Descriptive Statistics: Mean (Average), Variance, and Standard Deviation

If you want to describe your data with just a single number, the best and most meaningful for summary statistic many data sets is the arithmetic mean. The mean ($\bar{x}$, pronounced "x bar") of a set of values ($N$) is defined as:

$$\bar{x} = \frac{1}{N}\sum_{i=1}^N x_i = \frac{x_1+x_2+\cdots +x_N}{N} \hspace{25 mm} (1)$$

In order to assess the precision of your data, however, we need a number to express the spread (or dispersion) of the data about the mean. For a finite population (see note above), this is given by the variance of x:

$$V(x)=\frac{1}{N}\sum_{i=1}^N(x_i-\overline{x})^2 \hspace{35 mm}(2)$$

which gives how much x varies from its mean value . The disadvantage of the above equation is that we must know the mean ahead of time to calculate the standard deviation. It can be shown, however, that equation 2 is equivalent to the mean square minus the square of the mean:

$$V(x)=\frac{1}{N}\sum_{i=1}^Nx_i^2 -\left(\frac{1}{N}\sum_{i=1}^Nx_i\right)^2 \hspace{25 mm}(3)$$

or: $$V(x) = \overline{x^2} - \overline{x}^2 \hspace{50 mm}(4)$$

This relationship allows one to calculate the variance and the mean simultaneously.

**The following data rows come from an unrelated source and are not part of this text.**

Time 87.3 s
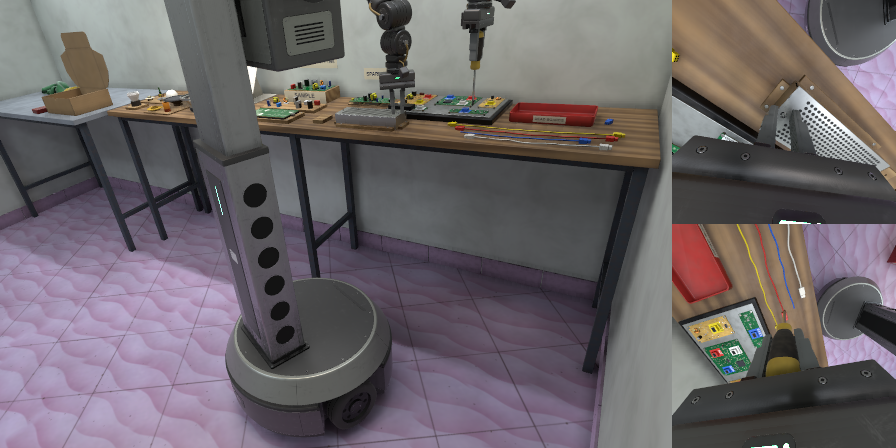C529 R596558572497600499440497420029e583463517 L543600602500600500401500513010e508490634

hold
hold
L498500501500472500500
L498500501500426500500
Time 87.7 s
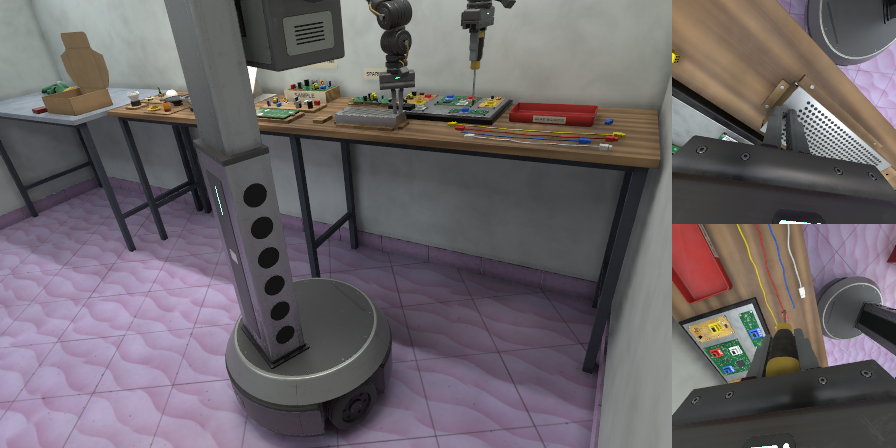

The root mean squared deviation is called the standard deviation and is given the symbol σ. It is simply the square root of the variance: $$\sigma = \sqrt{V(x)} = \sqrt{\overline{x^2} - \overline{x}^2} \hspace{35 mm}(5)$$

Pre-Activity Questions

The temperature of a solution was recorded at 1 minute intervals for 10 minutes resulting in the following values (Kelvin) [305.158, 308.644, 304.479, 303.238, 316.673, 297.346, 310.036, 302.258, 305.534, 311.674]. Using this temperature data:

1. illustrate that Equation 2 and Equation 3 give the same value for the variance.

2. identify the mean and standard deviation corresponding to these temperature readings.